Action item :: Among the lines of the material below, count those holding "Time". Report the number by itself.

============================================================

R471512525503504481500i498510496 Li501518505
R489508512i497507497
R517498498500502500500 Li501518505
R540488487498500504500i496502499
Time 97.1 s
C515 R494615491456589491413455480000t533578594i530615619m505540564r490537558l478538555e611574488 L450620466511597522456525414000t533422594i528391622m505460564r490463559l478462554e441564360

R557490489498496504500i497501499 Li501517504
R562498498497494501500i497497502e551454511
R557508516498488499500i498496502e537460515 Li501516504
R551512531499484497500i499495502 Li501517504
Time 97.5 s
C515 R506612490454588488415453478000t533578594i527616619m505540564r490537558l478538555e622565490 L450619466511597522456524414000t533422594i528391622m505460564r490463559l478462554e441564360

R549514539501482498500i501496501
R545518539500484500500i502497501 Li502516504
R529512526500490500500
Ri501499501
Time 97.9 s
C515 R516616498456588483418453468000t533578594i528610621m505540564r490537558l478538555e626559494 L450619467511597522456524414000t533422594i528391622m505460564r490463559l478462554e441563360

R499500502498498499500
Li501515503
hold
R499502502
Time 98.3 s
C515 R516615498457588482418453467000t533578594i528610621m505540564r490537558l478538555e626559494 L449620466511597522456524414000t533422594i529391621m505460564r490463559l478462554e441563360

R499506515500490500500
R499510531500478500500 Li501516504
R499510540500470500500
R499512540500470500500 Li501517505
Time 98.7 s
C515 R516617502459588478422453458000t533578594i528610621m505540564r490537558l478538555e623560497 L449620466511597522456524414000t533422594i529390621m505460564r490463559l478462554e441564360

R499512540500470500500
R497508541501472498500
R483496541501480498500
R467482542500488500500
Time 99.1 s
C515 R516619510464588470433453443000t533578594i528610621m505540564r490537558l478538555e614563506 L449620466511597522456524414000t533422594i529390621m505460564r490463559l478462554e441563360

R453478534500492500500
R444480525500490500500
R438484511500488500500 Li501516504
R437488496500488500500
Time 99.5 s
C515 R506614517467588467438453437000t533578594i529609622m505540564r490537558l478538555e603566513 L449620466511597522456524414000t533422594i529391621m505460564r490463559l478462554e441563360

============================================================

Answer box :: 7